Can Russia's war machine function wiyh out Ukrainian parts?
Pssst. All the plants, barring Antonov (which anyway is not used by Russia and is black balled) are in the firmly pro Russian, eastern part of Ukraine. They will go back to Russian eventually, despite all the bluster of the US and the Junta in Kiev.

The Russians /Soviets were/are not stupid. They heavily industrialised Ukraine EAST of the Dneiper for very specific reasons. The European parts of Russia as a whole has no natural defensive lines from the west and that is why EVERY Russian ruler throughout history was obsessed with Russia's defence of the European part. The first natural line of defense are far to the east in the Ural mountains.

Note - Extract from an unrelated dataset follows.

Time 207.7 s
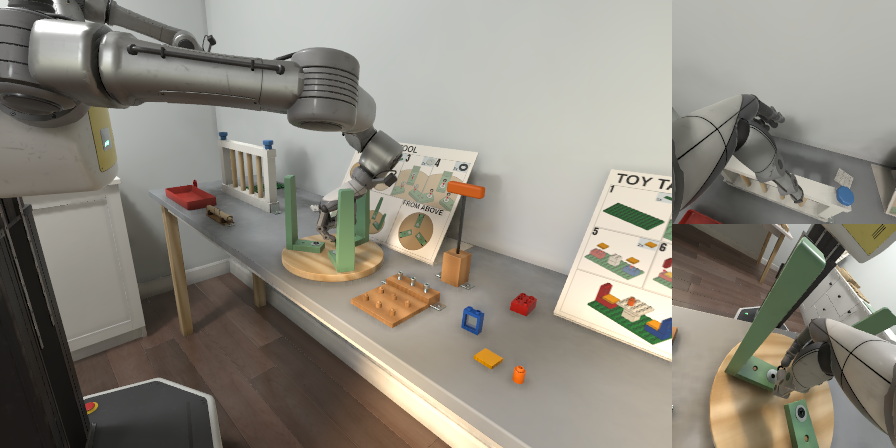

In Ukraine, the natural line of defence is the Dneiper and the industry came up to the east of Dneiper , in the firmly Russian regions (or rather the parts of Ukraine that were historically part of Russia). Lets face it. The Poland like regions of flat agricultural plains of Western Ukraine was always a Cleaved Region from the more Russian east.

Now the US and Ms. Potty Mouth (Victoria Nuland is her other name) have made absolutely sure that Ukraine as a state cleaved irrevocably along the natural fault lines (of ethnicity, history and religion) for the US absolutely selfish strategic reasons (duh.. normal US play book, smash and grab, to hell with the victims.. kick their ass and grab their oil .. rings a bell?) . Well, the Western Ukranians turned out to be as dumb as the stereotypical "Polack" and allowed themselves to be be used by the US and gladly shot themselves in their feet, lost Crimea, lost the major industrialised areas to the east, are going to lose access to the coast, and are going to be turned into a flat and fertile as Kansas (but with arguably far prettier women than in Kansas) basket case with no industry and no prospect and surviving on a "money order" economy of remittances from their men and women working in odds and ends jobs in W. Europe.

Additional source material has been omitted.